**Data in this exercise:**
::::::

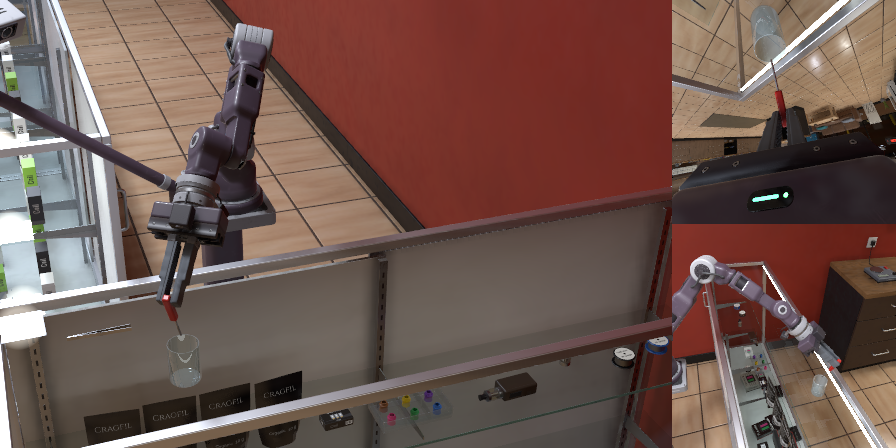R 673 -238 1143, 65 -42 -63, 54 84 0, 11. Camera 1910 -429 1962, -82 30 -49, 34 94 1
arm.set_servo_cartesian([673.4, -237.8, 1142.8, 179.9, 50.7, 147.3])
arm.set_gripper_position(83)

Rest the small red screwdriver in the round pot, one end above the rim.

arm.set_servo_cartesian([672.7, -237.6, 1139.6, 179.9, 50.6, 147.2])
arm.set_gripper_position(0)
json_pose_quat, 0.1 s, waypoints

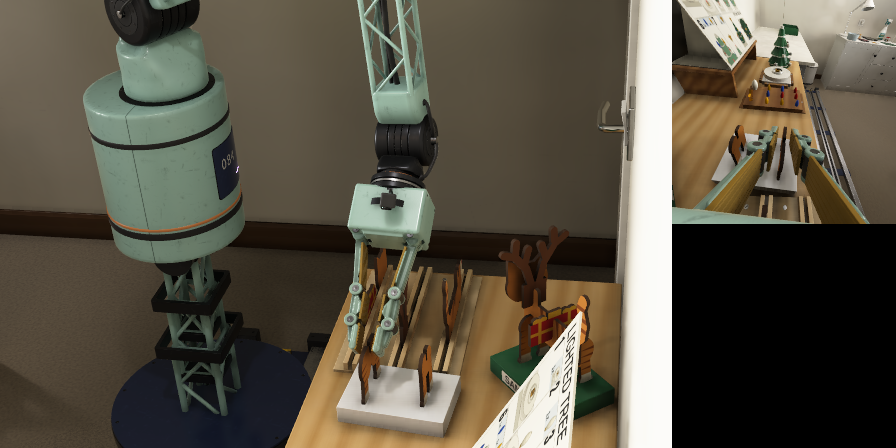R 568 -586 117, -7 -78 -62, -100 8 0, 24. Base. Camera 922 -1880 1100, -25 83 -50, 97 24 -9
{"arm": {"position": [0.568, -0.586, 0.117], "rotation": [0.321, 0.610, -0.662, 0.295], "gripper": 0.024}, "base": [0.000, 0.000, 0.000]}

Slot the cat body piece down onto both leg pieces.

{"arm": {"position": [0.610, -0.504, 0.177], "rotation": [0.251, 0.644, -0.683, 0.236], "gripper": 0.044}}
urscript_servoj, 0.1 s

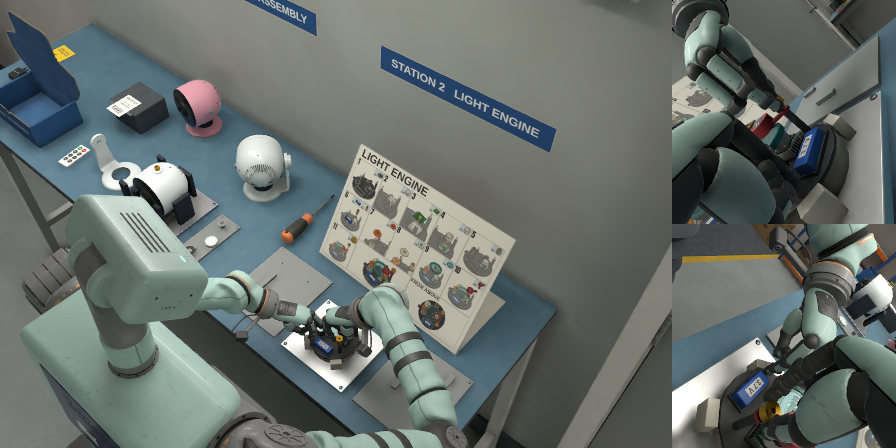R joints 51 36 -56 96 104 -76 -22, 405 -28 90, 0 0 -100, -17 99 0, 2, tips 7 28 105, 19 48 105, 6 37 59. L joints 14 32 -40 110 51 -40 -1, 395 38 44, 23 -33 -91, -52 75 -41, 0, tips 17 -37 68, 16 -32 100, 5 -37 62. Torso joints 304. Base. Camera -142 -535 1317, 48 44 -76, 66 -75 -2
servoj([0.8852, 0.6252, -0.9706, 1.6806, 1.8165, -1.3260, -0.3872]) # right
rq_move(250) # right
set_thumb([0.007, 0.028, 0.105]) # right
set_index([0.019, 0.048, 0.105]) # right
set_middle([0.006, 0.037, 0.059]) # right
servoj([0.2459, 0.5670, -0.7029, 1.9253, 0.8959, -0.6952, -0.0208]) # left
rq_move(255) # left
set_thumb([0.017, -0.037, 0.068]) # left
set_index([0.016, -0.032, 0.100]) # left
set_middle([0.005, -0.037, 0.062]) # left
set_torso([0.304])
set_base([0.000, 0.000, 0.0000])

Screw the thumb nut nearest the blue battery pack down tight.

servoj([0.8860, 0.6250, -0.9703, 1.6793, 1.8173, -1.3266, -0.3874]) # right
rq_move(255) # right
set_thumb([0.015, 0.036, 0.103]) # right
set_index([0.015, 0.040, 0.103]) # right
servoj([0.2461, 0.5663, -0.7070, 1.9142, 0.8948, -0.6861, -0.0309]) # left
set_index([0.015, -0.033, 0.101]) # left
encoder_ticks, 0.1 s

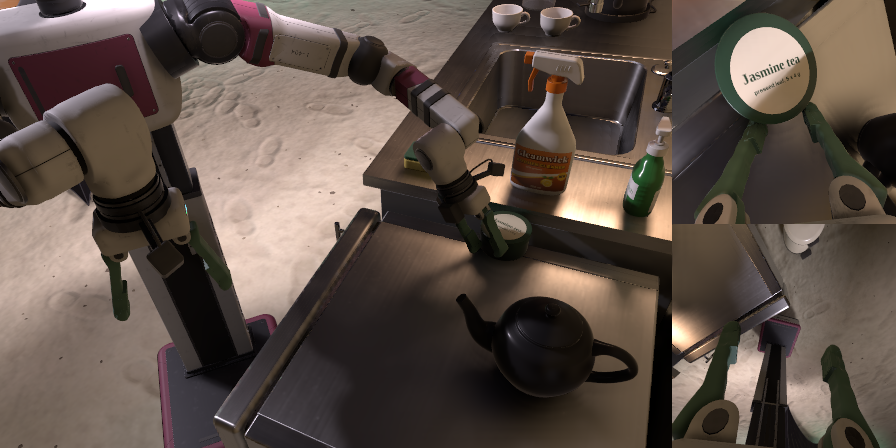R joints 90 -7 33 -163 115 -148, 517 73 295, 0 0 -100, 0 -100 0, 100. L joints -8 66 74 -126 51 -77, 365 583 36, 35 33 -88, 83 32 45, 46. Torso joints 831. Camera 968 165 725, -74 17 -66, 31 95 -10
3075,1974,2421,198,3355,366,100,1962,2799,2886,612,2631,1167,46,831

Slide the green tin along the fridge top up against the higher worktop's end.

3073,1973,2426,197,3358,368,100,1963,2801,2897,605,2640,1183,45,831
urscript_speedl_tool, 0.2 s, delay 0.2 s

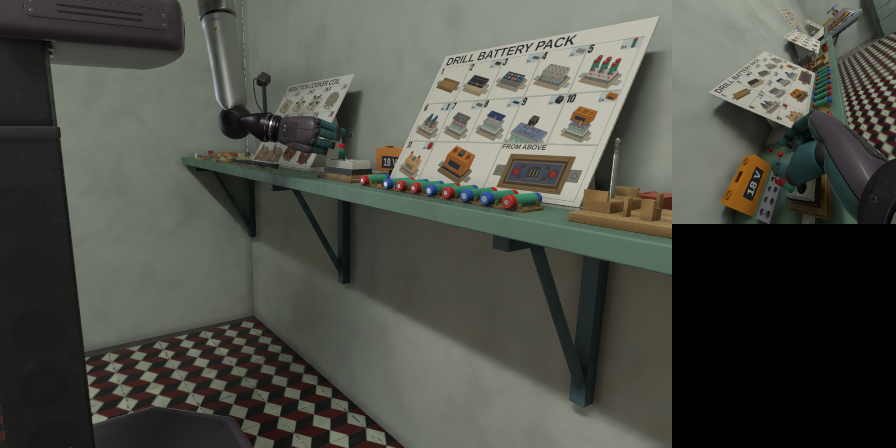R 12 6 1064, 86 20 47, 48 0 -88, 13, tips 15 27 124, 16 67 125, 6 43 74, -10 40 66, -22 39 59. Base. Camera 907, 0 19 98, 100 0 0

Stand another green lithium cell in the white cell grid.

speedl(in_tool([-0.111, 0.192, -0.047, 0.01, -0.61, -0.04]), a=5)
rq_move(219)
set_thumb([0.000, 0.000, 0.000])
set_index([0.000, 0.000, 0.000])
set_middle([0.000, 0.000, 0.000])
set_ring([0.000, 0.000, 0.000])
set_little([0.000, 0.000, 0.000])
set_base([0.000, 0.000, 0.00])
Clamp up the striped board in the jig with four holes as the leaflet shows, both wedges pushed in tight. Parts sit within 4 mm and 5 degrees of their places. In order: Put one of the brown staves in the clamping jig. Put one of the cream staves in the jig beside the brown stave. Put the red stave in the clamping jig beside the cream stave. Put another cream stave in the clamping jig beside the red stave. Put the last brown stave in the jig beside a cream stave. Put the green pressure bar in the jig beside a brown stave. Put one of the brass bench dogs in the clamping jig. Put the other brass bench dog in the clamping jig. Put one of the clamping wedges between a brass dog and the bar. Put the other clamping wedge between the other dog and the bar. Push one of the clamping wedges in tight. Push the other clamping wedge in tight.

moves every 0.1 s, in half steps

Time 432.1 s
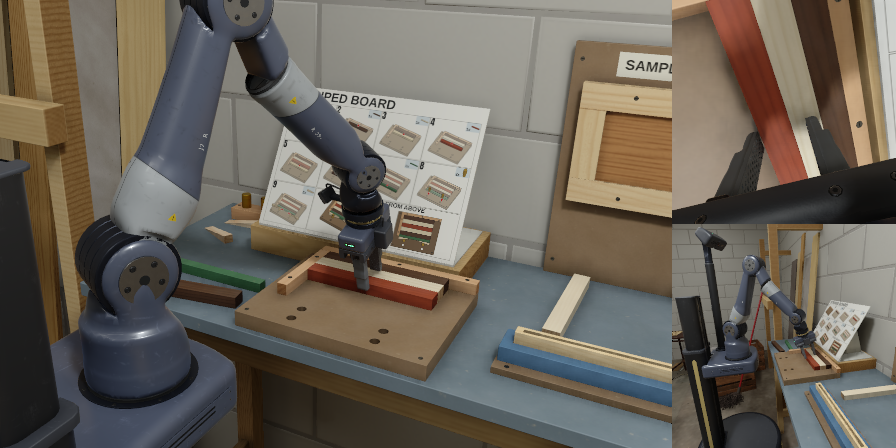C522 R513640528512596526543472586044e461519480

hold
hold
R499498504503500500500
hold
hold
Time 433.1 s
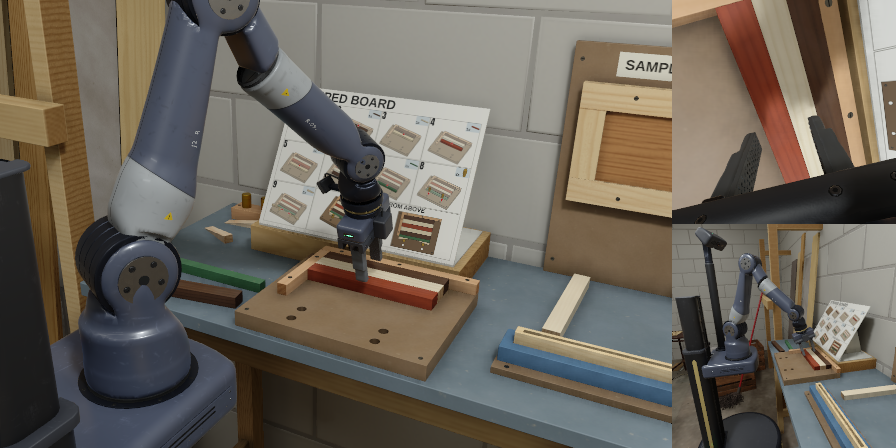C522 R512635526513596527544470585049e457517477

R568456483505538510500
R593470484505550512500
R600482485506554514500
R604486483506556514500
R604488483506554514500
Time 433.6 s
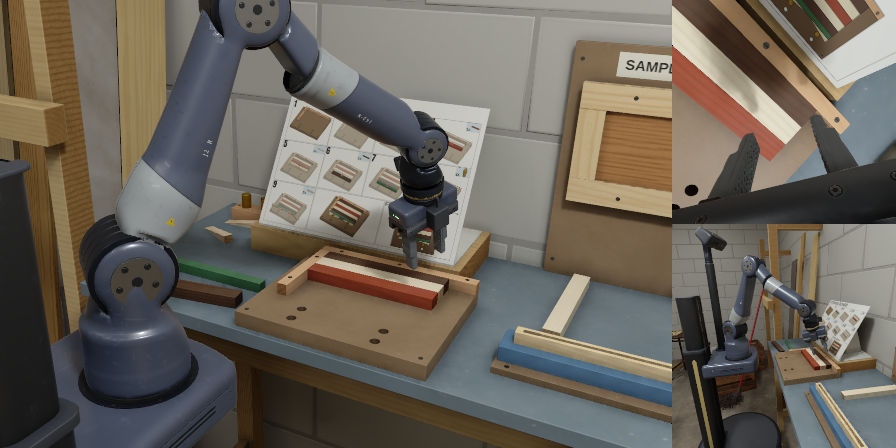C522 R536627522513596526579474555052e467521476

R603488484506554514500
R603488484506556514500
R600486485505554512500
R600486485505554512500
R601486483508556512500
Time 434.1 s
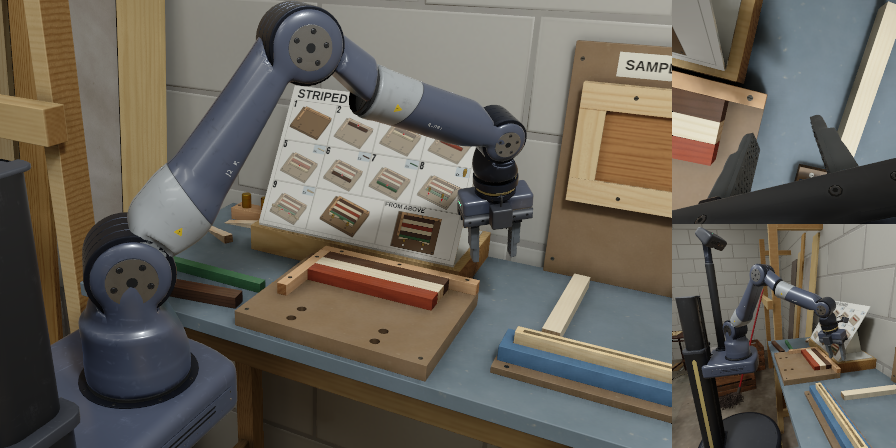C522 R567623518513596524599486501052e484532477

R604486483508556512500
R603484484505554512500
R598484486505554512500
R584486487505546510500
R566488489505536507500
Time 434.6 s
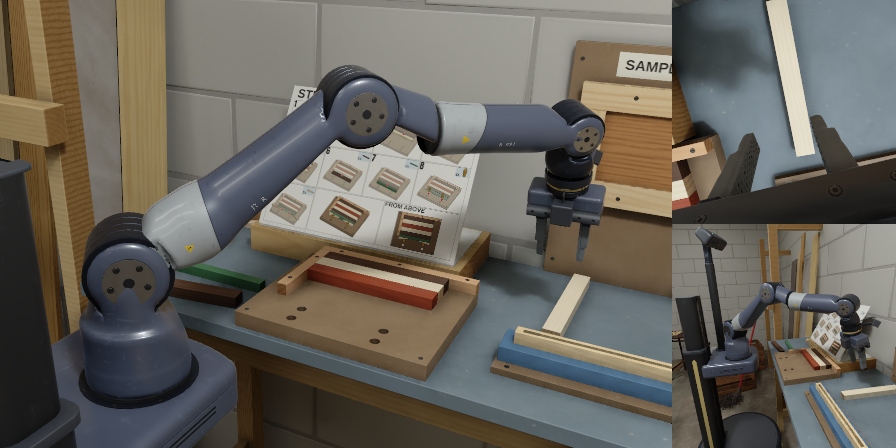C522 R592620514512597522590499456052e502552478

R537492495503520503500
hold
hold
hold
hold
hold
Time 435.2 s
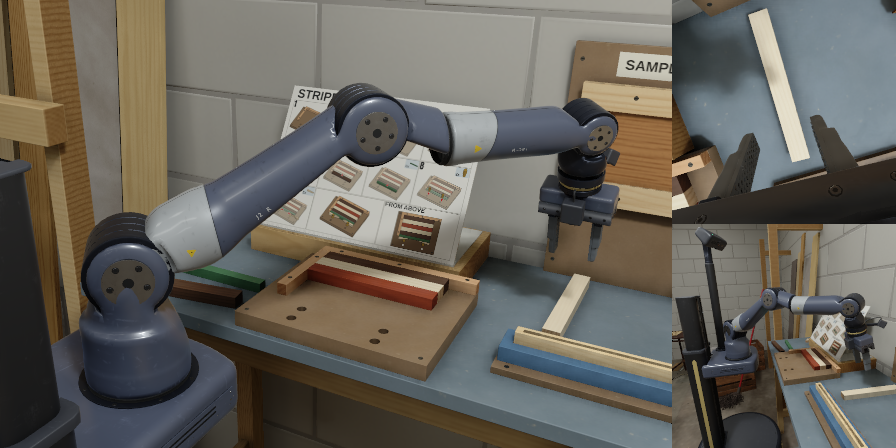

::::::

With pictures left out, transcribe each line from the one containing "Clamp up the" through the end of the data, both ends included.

Clamp up the striped board in the jig with four holes as the leaflet shows, both wedges pushed in tight. Parts sit within 4 mm and 5 degrees of their places. In order: Put one of the brown staves in the clamping jig. Put one of the cream staves in the jig beside the brown stave. Put the red stave in the clamping jig beside the cream stave. Put another cream stave in the clamping jig beside the red stave. Put the last brown stave in the jig beside a cream stave. Put the green pressure bar in the jig beside a brown stave. Put one of the brass bench dogs in the clamping jig. Put the other brass bench dog in the clamping jig. Put one of the clamping wedges between a brass dog and the bar. Put the other clamping wedge between the other dog and the bar. Push one of the clamping wedges in tight. Push the other clamping wedge in tight.

moves every 0.1 s, in half steps

Time 432.1 s
C522 R513640528512596526543472586044e461519480

hold
hold
R499498504503500500500
hold
hold
Time 433.1 s
C522 R512635526513596527544470585049e457517477

R568456483505538510500
R593470484505550512500
R600482485506554514500
R604486483506556514500
R604488483506554514500
Time 433.6 s
C522 R536627522513596526579474555052e467521476

R603488484506554514500
R603488484506556514500
R600486485505554512500
R600486485505554512500
R601486483508556512500
Time 434.1 s
C522 R567623518513596524599486501052e484532477

R604486483508556512500
R603484484505554512500
R598484486505554512500
R584486487505546510500
R566488489505536507500
Time 434.6 s
C522 R592620514512597522590499456052e502552478

R537492495503520503500
hold
hold
hold
hold
hold
Time 435.2 s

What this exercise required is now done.